As for claim 20, Patel discloses a microfluidic platform for measuring fluid viscosity, comprising:
a. a main chamber (12 and cylindrical inlet at left end of 10 in Fig. 1C) having a disc shape (cylindrical inlet at left end of 10 in Fig. 1C) comprising an inlet (see Fig. 1C);
b. a plurality (see Fig. 2C) of cavity acoustic transducers (20), wherein the plurality of CATs (20) are dead-end channels fluidly coupled to the main chamber (see Figs. 2A-2C);
c. an external acoustic source (30) coupled to main chamber (see Fig. 1E); and
d. a fluid disposed through the inlet to the main chamber (Abstract), said fluid comprising one or more beads (14), wherein the fluid intersects the CATs to form a plurality of interfaces (28);
wherein the CATs are configured to oscillate, by the external acoustic source (30), the plurality of interfaces (col. 7, lines 45-59) to generate microstreaming flow patterns trapping the one or more beads therein (see Fig. 1B), wherein a viscosity of the fluid is derived from a velocity of the one or more beads in the microstreaming flow patterns (this limitation describes the intended use of the platform and does not structurally distinguish the claimed invention over the prior art).
Claim Rejections - 35 USC § 103
The following is a quotation of 35 U.S.C. 103 which forms the basis for all obviousness rejections set forth in this Office action:
A patent for a claimed invention may not be obtained, notwithstanding that the claimed invention is not identically disclosed as set forth in section 102, if the differences between the claimed invention and the prior art are such that the claimed invention as a whole would have been obvious before the effective filing date of the claimed invention to a person having ordinary skill in the art to which the claimed invention pertains.
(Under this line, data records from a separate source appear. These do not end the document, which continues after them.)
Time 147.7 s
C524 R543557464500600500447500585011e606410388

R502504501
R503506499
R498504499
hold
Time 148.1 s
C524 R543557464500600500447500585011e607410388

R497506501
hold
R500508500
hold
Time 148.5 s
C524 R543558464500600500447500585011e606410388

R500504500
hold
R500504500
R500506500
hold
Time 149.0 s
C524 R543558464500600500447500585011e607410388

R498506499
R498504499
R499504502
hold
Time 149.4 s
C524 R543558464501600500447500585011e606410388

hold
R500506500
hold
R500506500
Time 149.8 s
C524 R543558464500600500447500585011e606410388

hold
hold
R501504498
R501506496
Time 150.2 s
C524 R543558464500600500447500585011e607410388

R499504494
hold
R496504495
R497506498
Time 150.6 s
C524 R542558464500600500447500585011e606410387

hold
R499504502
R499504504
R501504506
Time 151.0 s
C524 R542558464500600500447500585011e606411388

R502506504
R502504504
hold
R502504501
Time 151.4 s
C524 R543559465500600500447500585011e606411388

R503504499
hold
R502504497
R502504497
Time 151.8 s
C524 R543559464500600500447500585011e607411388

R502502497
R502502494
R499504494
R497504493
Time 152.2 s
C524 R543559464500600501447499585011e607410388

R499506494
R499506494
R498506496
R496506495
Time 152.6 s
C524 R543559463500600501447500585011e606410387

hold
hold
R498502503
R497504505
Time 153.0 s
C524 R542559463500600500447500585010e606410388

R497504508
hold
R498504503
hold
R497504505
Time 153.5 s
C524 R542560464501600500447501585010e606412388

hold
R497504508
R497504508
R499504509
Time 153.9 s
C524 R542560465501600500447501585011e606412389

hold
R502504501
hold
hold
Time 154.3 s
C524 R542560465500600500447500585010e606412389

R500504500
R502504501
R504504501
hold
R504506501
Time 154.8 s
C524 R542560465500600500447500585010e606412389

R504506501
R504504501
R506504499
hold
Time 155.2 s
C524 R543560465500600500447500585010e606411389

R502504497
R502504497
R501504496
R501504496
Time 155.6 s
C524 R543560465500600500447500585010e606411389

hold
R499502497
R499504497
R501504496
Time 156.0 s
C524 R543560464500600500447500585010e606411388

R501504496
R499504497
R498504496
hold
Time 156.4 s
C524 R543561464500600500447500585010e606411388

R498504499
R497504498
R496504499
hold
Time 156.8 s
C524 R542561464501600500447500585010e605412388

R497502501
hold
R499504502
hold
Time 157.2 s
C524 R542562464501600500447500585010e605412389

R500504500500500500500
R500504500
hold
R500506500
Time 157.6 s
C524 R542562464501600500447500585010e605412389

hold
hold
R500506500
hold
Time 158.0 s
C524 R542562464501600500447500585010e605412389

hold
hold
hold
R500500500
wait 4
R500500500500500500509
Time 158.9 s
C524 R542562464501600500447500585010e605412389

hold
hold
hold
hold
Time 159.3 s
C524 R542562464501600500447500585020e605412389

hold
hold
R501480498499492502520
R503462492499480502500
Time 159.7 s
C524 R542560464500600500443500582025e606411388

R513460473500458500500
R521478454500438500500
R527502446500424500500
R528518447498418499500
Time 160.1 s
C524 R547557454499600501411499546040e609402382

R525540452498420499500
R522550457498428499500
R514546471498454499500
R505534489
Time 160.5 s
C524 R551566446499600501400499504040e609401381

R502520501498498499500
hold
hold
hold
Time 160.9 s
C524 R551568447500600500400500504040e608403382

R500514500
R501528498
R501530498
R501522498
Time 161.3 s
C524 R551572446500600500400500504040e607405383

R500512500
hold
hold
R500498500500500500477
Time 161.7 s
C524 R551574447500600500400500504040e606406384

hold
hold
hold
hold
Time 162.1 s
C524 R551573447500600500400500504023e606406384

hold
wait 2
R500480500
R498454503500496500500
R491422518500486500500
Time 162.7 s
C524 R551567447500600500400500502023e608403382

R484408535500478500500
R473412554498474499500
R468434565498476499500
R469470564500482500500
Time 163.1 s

Patentability shall not be negated by the manner in which the invention was made.
This application currently names joint inventors. In considering patentability of the claims the examiner presumes that the subject matter of the various claims was commonly owned as of the effective filing date of the claimed invention(s) absent any evidence to the contrary. Applicant is advised of the obligation under 37 CFR 1.56 to point out the inventor and effective filing dates of each claim that was not commonly owned as of the effective filing date of the later invention in order for the examiner to consider the applicability of 35 U.S.C. 102(b)(2)(C) for any potential 35 U.S.C. 102(a)(2) prior art against the later invention.
Claims 5 and 9 are rejected under 35 U.S.C. 103 as being unpatentable over U.S. Patent 9,517,465 issued to Patel et al. (“Patel”) in view of U.S. Patent 9,797,862 issued to Lu et al. (“Lu”).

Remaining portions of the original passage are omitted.